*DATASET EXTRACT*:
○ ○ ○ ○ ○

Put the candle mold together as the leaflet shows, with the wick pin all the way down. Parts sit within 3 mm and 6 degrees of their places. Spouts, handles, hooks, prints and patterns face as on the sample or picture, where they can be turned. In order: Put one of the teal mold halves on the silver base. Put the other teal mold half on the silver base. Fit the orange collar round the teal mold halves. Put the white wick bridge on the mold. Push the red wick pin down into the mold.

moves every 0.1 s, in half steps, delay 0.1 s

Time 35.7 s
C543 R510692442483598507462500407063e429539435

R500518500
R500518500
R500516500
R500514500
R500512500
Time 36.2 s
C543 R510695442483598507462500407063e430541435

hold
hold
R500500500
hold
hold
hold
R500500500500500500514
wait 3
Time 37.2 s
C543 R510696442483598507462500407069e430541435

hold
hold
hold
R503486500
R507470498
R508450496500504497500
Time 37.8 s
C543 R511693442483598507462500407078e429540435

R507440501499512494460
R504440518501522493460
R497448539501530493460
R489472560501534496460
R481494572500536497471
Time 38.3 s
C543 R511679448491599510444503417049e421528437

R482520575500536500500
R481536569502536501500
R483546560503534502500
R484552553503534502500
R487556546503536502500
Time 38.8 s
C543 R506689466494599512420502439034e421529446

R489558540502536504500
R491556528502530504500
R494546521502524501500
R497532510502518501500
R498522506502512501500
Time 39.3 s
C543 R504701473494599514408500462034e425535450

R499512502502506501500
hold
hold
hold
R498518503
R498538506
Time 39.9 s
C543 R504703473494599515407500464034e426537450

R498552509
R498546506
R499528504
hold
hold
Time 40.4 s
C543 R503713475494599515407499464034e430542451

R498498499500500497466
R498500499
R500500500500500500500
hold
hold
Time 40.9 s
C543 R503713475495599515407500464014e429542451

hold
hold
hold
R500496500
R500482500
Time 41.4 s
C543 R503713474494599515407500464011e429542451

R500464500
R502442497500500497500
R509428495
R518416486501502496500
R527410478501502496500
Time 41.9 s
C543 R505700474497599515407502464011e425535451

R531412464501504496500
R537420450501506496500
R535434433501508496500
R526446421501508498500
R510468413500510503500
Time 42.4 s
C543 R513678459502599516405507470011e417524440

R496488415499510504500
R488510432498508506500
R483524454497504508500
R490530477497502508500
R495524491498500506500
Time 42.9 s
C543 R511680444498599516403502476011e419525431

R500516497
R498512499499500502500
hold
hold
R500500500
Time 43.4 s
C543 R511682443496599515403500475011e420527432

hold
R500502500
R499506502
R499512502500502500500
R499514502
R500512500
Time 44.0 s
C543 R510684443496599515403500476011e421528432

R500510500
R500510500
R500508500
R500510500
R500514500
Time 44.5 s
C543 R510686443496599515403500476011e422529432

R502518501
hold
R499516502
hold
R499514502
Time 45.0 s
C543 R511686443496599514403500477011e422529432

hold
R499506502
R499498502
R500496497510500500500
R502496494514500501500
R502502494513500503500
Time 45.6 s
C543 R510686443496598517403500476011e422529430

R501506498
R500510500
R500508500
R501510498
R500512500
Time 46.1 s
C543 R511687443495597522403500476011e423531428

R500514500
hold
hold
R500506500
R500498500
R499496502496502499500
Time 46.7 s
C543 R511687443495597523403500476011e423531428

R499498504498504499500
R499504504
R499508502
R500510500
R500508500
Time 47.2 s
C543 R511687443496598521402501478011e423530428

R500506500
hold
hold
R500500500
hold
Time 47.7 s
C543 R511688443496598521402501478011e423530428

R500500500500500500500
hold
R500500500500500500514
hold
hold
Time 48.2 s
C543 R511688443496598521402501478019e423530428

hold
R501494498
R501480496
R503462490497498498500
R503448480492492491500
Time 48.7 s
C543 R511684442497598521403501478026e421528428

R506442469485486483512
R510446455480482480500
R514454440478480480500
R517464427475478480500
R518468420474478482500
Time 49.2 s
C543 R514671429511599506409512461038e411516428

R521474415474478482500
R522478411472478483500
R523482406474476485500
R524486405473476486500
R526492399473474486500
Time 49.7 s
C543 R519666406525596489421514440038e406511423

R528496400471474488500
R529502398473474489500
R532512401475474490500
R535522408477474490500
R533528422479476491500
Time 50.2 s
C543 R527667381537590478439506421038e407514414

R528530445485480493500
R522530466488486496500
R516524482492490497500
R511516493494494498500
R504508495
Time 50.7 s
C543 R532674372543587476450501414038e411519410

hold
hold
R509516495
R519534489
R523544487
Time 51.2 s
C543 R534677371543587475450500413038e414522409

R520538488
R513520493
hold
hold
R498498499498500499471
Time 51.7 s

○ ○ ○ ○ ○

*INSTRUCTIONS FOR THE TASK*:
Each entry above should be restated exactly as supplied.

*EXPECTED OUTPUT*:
Put the candle mold together as the leaflet shows, with the wick pin all the way down. Parts sit within 3 mm and 6 degrees of their places. Spouts, handles, hooks, prints and patterns face as on the sample or picture, where they can be turned. In order: Put one of the teal mold halves on the silver base. Put the other teal mold half on the silver base. Fit the orange collar round the teal mold halves. Put the white wick bridge on the mold. Push the red wick pin down into the mold.

moves every 0.1 s, in half steps, delay 0.1 s

Time 35.7 s
C543 R510692442483598507462500407063e429539435

R500518500
R500518500
R500516500
R500514500
R500512500
Time 36.2 s
C543 R510695442483598507462500407063e430541435

hold
hold
R500500500
hold
hold
hold
R500500500500500500514
wait 3
Time 37.2 s
C543 R510696442483598507462500407069e430541435

hold
hold
hold
R503486500
R507470498
R508450496500504497500
Time 37.8 s
C543 R511693442483598507462500407078e429540435

R507440501499512494460
R504440518501522493460
R497448539501530493460
R489472560501534496460
R481494572500536497471
Time 38.3 s
C543 R511679448491599510444503417049e421528437

R482520575500536500500
R481536569502536501500
R483546560503534502500
R484552553503534502500
R487556546503536502500
Time 38.8 s
C543 R506689466494599512420502439034e421529446

R489558540502536504500
R491556528502530504500
R494546521502524501500
R497532510502518501500
R498522506502512501500
Time 39.3 s
C543 R504701473494599514408500462034e425535450

R499512502502506501500
hold
hold
hold
R498518503
R498538506
Time 39.9 s
C543 R504703473494599515407500464034e426537450

R498552509
R498546506
R499528504
hold
hold
Time 40.4 s
C543 R503713475494599515407499464034e430542451

R498498499500500497466
R498500499
R500500500500500500500
hold
hold
Time 40.9 s
C543 R503713475495599515407500464014e429542451

hold
hold
hold
R500496500
R500482500
Time 41.4 s
C543 R503713474494599515407500464011e429542451

R500464500
R502442497500500497500
R509428495
R518416486501502496500
R527410478501502496500
Time 41.9 s
C543 R505700474497599515407502464011e425535451

R531412464501504496500
R537420450501506496500
R535434433501508496500
R526446421501508498500
R510468413500510503500
Time 42.4 s
C543 R513678459502599516405507470011e417524440

R496488415499510504500
R488510432498508506500
R483524454497504508500
R490530477497502508500
R495524491498500506500
Time 42.9 s
C543 R511680444498599516403502476011e419525431

R500516497
R498512499499500502500
hold
hold
R500500500
Time 43.4 s
C543 R511682443496599515403500475011e420527432

hold
R500502500
R499506502
R499512502500502500500
R499514502
R500512500
Time 44.0 s
C543 R510684443496599515403500476011e421528432

R500510500
R500510500
R500508500
R500510500
R500514500
Time 44.5 s
C543 R510686443496599515403500476011e422529432

R502518501
hold
R499516502
hold
R499514502
Time 45.0 s
C543 R511686443496599514403500477011e422529432

hold
R499506502
R499498502
R500496497510500500500
R502496494514500501500
R502502494513500503500
Time 45.6 s
C543 R510686443496598517403500476011e422529430

R501506498
R500510500
R500508500
R501510498
R500512500
Time 46.1 s
C543 R511687443495597522403500476011e423531428

R500514500
hold
hold
R500506500
R500498500
R499496502496502499500
Time 46.7 s
C543 R511687443495597523403500476011e423531428

R499498504498504499500
R499504504
R499508502
R500510500
R500508500
Time 47.2 s
C543 R511687443496598521402501478011e423530428

R500506500
hold
hold
R500500500
hold
Time 47.7 s
C543 R511688443496598521402501478011e423530428

R500500500500500500500
hold
R500500500500500500514
hold
hold
Time 48.2 s
C543 R511688443496598521402501478019e423530428

hold
R501494498
R501480496
R503462490497498498500
R503448480492492491500
Time 48.7 s
C543 R511684442497598521403501478026e421528428

R506442469485486483512
R510446455480482480500
R514454440478480480500
R517464427475478480500
R518468420474478482500
Time 49.2 s
C543 R514671429511599506409512461038e411516428

R521474415474478482500
R522478411472478483500
R523482406474476485500
R524486405473476486500
R526492399473474486500
Time 49.7 s
C543 R519666406525596489421514440038e406511423

R528496400471474488500
R529502398473474489500
R532512401475474490500
R535522408477474490500
R533528422479476491500
Time 50.2 s
C543 R527667381537590478439506421038e407514414

R528530445485480493500
R522530466488486496500
R516524482492490497500
R511516493494494498500
R504508495
Time 50.7 s
C543 R532674372543587476450501414038e411519410

hold
hold
R509516495
R519534489
R523544487
Time 51.2 s
C543 R534677371543587475450500413038e414522409

R520538488
R513520493
hold
hold
R498498499498500499471
Time 51.7 s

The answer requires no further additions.